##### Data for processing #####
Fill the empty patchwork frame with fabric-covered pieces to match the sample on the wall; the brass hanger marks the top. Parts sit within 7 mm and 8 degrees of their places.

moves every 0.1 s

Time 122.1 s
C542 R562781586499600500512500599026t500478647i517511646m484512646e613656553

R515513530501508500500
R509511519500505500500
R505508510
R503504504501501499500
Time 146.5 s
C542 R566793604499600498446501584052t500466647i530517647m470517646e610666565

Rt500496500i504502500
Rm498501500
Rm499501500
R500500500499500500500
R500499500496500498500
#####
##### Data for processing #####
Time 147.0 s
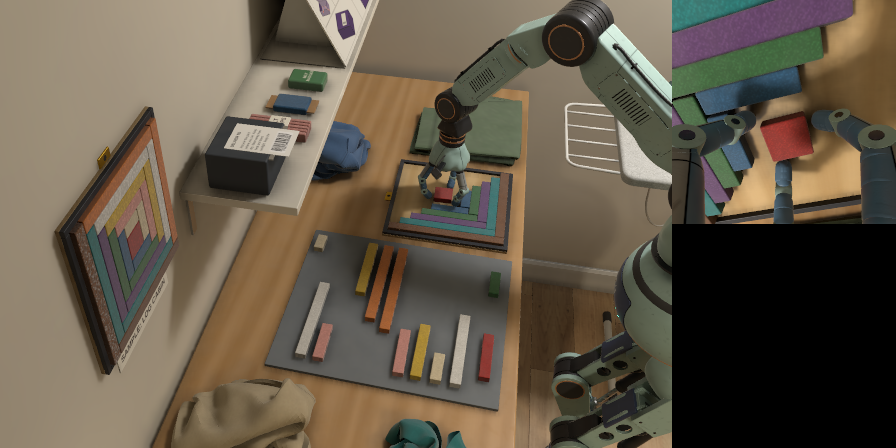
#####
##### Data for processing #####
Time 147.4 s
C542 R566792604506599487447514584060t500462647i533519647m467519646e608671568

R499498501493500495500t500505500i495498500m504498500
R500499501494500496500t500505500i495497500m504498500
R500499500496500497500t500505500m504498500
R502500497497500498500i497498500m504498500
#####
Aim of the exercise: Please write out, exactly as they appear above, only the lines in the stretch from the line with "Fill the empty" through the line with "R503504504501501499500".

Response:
Fill the empty patchwork frame with fabric-covered pieces to match the sample on the wall; the brass hanger marks the top. Parts sit within 7 mm and 8 degrees of their places.

moves every 0.1 s

Time 122.1 s
C542 R562781586499600500512500599026t500478647i517511646m484512646e613656553

R515513530501508500500
R509511519500505500500
R505508510
R503504504501501499500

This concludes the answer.